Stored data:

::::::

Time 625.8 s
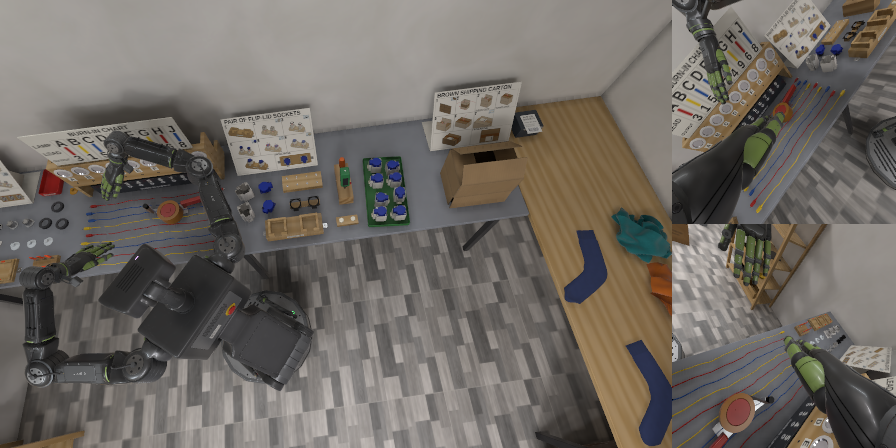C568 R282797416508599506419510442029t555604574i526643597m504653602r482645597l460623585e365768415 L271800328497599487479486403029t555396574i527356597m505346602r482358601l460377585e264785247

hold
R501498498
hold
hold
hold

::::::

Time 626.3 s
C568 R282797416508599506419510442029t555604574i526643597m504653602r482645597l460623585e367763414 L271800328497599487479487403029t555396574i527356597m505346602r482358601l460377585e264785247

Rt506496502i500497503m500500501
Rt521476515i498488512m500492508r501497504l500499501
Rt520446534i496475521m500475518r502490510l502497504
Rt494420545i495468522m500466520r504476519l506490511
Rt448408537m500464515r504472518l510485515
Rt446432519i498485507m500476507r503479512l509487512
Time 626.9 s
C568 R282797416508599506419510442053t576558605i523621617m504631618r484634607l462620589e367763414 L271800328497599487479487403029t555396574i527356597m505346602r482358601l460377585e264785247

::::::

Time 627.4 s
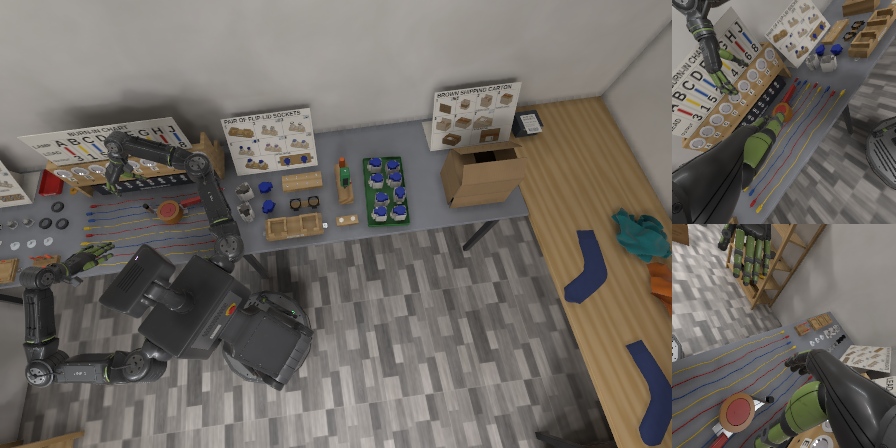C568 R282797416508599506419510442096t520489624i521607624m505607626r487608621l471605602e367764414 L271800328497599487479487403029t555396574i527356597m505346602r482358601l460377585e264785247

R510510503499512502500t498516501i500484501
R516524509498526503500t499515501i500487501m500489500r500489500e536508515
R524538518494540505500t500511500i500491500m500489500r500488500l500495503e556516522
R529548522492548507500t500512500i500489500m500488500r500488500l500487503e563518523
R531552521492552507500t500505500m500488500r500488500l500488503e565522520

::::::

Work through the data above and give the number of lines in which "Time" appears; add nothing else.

4